Clinical teams proficient in heart transplantation, the Ross procedure and homograft valve replacement are well-positioned to implement partial heart transplantation because partial heart transplants closely resemble these procedures from a medical and surgical perspective respectively. To date, several independent clinical teams have successfully performed partial heart transplantation to treat children with a wide range of heart defects including truncus arteriosus, congenital aortic stenosis, tetralogy of Fallot with pulmonary atresia, and transposition of the great arteries with ventricular outflow tract obstruction.^4,5 Management of these children has been guided by clinical protocols for heart transplantation.⁴ Unlike heart transplants, partial heart transplants spare the ventricles.
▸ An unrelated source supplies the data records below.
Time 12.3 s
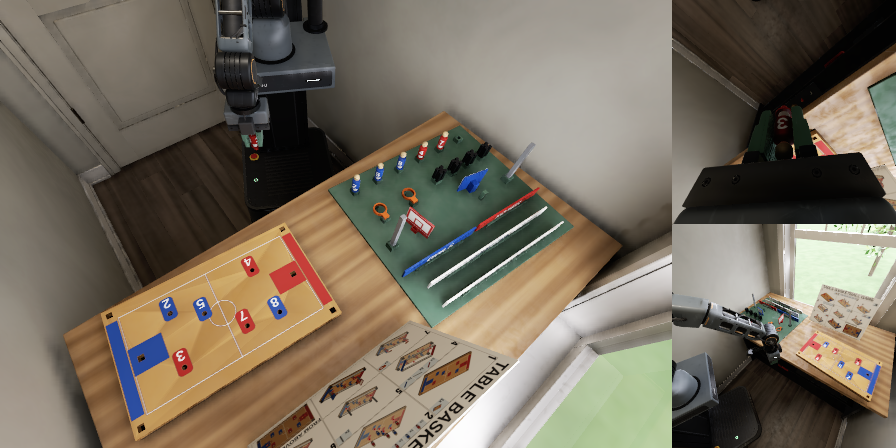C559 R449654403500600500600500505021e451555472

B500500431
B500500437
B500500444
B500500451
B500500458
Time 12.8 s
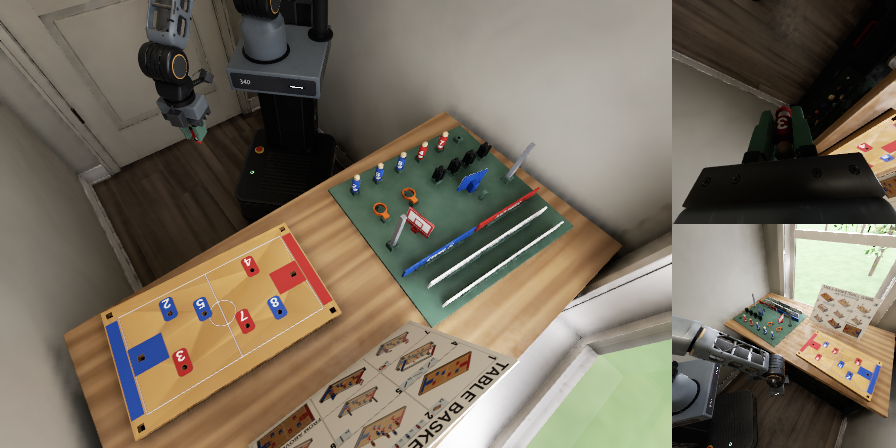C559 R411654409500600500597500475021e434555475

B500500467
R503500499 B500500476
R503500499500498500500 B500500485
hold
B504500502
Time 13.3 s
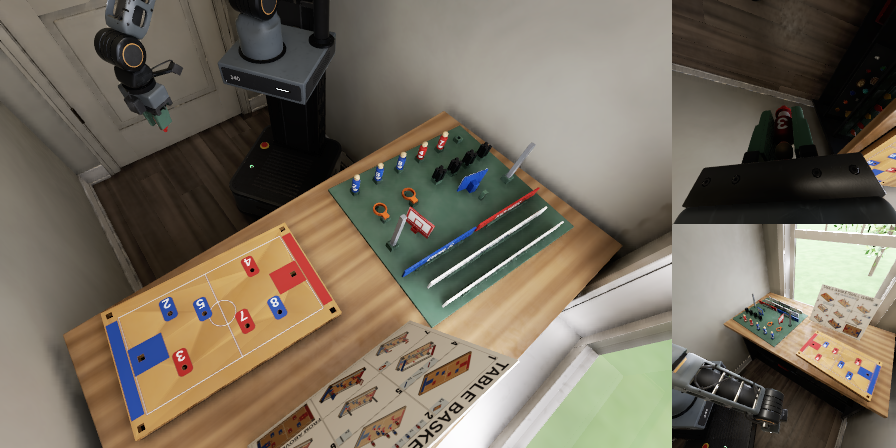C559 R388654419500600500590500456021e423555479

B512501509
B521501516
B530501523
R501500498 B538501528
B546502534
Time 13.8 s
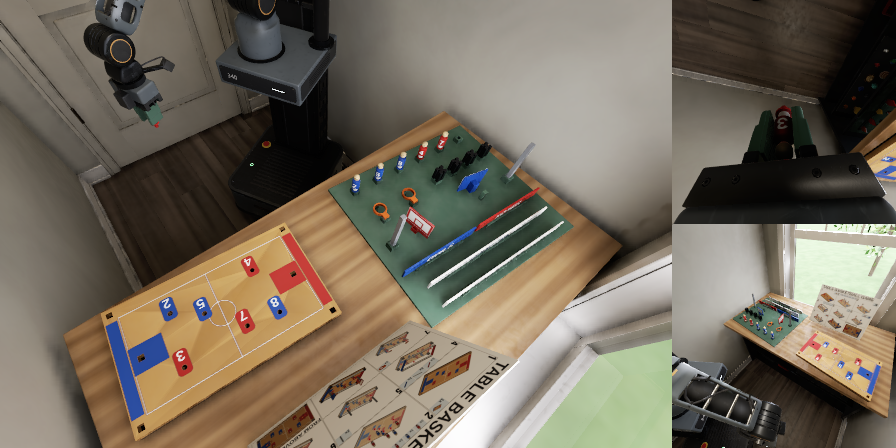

Sparing the ventricles eliminates important mechanisms of graft failure, such as primary graft dysfunction and allograft vasculopathy. This has led some clinical teams to deviate from standard protocols for heart transplantation by increasing the accepted graft ischemia time from hours to days and reducing immunosuppression from multi-drug regimen to tacrolimus monotherapy. Sparing the ventricles also eliminates the ability to biopsy the grafts. Therefore, partial heart transplant rejection is monitored using donor-derived cell-free DNA, and donor-specific antibodies. Partial heart transplant growth is monitored by echocardiography. Early and mid-term follow-up for up to 2 years has confirmed that partial heart transplants grow normally with recipient children.

Future Directions

Future development of partial heart transplantation should focus on three pivotal areas. First, clinical research should assess partial heart transplant outcomes for each of its possible indications. Notably, heart transplants virtually never fail from valve dysfunction. Consequently, long-term outcomes of partial heart transplants are expected to be excellent.³ Second, fundamental research should elucidate how the biology of partial heart transplantation differs from the biology of heart transplantation. Clinical translation of this knowledge will contribute evidence-based protocols optimized for partial heart transplantation. Optimal protocols for partial heart transplant graft preservation, recipient immunosuppression, and rejection monitoring are expected to differ substantially from protocols for heart transplantation because graft ventricular function is no concern. Third, surgeons should explore the design space for partial heart transplantation to broaden its clinical applications beyond semilunar valve replacement. For example, our preclinical data suggests that growing surgical patches made from transplanted cardiovascular tissue could improve the outcomes of pulmonary vein repair, atrioventricular valve repair, and branch pulmonary artery reconstruction.